The reference electrode temperature is 5°C.
Calculate the corrected potential at the standard temperature of 25°C.
Reveal solution
\[
\begin{array}{c}
E_{25}
=
E_{meas}
+
k_t \,\times\, (T - 25) \\[10pt]
E_{25}
=
-850
+
0.9 \,\times\, (5 - 25) \\[10pt]
E_{25}
=
-850
+
0.9 \,\times\, (-20) \\[10pt]
E_{25}
=
-850
-
18
=
-868\ \text{mV}
\end{array}
\]
Answer: −868 mVCSE
Problem 2 — CSE Temperature Correction (Hot)

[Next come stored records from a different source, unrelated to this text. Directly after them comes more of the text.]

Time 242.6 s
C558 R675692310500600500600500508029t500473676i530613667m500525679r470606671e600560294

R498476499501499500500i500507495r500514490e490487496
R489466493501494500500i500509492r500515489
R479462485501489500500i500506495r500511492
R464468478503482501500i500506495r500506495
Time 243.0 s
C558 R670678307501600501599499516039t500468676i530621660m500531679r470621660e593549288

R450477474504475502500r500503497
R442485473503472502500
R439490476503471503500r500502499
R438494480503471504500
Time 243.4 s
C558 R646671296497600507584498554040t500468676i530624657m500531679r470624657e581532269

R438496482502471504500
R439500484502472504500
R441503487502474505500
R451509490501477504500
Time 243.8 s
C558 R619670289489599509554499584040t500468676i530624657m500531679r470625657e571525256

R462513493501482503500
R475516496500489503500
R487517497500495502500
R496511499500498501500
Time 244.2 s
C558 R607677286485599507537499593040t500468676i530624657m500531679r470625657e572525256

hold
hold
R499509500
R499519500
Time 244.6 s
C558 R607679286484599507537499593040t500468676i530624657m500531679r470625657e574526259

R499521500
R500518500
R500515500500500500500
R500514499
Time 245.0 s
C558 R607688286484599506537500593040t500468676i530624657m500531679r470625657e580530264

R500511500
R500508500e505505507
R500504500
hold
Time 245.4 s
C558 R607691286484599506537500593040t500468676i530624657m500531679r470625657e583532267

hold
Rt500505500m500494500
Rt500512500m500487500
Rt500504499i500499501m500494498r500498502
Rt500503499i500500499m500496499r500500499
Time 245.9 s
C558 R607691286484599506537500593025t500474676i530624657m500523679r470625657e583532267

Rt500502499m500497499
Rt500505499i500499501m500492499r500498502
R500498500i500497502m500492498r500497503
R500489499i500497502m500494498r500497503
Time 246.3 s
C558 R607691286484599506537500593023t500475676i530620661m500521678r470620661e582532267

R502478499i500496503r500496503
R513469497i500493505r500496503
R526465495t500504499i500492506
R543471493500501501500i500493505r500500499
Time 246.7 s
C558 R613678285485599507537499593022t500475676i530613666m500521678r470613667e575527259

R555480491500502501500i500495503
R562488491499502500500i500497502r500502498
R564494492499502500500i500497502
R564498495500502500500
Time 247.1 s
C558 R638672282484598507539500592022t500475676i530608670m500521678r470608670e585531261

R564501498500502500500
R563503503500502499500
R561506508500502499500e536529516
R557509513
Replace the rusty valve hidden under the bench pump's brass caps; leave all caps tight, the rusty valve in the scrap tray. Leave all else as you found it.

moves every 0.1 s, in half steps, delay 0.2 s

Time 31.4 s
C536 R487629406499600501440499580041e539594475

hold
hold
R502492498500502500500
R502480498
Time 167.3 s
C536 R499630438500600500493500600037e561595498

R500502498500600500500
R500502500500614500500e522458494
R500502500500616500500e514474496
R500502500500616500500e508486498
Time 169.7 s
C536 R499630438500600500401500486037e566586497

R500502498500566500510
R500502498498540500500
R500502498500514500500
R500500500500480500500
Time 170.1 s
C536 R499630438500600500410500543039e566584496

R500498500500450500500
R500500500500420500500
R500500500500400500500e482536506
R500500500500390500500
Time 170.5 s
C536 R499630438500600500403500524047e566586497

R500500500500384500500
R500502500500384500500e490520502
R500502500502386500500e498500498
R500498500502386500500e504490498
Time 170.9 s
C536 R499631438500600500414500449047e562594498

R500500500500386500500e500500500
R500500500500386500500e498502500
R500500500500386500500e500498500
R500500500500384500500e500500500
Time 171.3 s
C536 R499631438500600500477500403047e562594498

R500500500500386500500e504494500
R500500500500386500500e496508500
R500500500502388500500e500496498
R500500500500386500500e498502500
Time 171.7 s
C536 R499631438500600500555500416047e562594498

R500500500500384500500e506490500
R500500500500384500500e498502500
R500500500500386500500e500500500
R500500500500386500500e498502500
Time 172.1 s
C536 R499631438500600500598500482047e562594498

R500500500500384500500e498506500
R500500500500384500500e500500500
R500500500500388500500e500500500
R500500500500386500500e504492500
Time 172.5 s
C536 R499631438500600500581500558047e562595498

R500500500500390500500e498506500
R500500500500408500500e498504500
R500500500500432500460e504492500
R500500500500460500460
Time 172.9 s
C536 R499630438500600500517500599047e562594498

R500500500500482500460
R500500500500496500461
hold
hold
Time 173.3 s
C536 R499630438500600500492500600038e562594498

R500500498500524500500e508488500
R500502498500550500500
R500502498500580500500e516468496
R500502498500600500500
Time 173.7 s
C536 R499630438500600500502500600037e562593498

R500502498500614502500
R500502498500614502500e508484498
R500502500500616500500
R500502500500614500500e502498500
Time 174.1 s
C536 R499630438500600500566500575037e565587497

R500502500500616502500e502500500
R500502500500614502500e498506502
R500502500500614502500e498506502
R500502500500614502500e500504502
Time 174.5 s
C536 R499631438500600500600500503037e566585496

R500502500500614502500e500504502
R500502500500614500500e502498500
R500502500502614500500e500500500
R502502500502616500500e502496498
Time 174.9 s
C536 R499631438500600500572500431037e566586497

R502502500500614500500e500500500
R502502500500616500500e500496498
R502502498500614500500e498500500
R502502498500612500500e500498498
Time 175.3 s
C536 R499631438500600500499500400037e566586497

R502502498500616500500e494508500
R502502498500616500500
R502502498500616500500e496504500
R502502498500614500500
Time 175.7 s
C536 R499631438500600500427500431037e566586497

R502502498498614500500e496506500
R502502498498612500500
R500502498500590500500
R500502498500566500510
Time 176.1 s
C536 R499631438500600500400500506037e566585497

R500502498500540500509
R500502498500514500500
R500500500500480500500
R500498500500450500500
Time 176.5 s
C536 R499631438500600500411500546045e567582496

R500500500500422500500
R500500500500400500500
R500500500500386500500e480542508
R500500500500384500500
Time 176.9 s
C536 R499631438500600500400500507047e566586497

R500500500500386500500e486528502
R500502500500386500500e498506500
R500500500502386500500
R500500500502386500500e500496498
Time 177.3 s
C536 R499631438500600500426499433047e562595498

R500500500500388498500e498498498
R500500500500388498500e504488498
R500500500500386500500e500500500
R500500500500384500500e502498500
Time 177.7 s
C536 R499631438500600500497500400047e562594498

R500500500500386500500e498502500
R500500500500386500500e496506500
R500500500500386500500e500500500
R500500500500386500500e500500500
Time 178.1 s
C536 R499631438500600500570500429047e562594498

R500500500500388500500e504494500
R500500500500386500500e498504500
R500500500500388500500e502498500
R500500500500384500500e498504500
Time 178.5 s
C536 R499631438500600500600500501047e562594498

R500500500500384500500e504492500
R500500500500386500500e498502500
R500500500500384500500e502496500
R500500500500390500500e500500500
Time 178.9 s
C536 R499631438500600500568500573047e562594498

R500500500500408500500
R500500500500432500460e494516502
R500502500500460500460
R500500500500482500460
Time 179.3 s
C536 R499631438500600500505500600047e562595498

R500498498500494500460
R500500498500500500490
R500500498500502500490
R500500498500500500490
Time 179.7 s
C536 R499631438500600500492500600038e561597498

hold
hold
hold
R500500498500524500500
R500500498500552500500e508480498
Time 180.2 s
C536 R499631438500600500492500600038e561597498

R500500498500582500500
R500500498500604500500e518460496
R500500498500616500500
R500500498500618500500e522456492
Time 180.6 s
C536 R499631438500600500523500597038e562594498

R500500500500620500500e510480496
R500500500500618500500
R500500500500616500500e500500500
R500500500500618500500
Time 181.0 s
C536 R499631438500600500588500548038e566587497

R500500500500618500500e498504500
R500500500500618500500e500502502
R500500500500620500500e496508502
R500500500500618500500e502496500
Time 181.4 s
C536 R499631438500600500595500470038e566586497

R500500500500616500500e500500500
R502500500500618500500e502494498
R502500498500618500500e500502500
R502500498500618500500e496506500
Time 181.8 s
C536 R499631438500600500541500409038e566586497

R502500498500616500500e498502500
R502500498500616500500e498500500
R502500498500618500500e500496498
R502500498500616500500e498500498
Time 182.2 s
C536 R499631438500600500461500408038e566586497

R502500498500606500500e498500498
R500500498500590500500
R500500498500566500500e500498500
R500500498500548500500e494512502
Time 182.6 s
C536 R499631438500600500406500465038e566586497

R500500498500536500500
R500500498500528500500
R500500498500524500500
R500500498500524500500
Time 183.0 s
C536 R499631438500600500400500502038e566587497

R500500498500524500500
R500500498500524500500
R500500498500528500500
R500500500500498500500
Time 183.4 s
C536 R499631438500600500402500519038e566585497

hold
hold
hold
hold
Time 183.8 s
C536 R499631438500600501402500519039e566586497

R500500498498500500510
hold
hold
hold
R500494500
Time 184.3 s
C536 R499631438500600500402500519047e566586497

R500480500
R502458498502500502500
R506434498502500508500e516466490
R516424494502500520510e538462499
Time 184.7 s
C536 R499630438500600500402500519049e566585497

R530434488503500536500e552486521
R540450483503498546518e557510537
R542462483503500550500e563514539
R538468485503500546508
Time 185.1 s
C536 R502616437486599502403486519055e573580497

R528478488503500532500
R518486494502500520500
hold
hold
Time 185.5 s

You measure a structure potential of -900 mVCSE.
The reference electrode temperature is 45°C.
What is the actual potential corrected to 25°C?
Reveal solution
\[
\begin{array}{c}
E_{25}
=
-900
+
0.9 \,\times\, (45 - 25) \\[10pt]
E_{25}
=
-900
+
0.9 \,\times\, 20 \\[10pt]
E_{25}
=
-900
+
18
=
-882\ \text{mV}
\end{array}
\]
Answer: −882 mVCSE
Problem 3 — Conversion (CSE to SCE)
A potential is measured as -850 mVCSE at 25°C.
Convert this reading to the Saturated Calomel Electrode (SCE) scale.
Reveal solution
\[
\begin{array}{c}
V_{SCE}
=
V_{CSE}
+
(E_{CSE} - E_{SCE}) \\[10pt]
V_{SCE}
=
-0.850
+
(0.316 - 0.244) \\[10pt]
V_{SCE}
=
-0.850
+
0.072
=
-0.778\ \text{V}
\end{array}
\]
Answer: −778 mVSCE
Problem 4 — Conversion (CSE to Ag/AgCl Seawater)
An offshore pipeline riser measures -0.950 VCSE.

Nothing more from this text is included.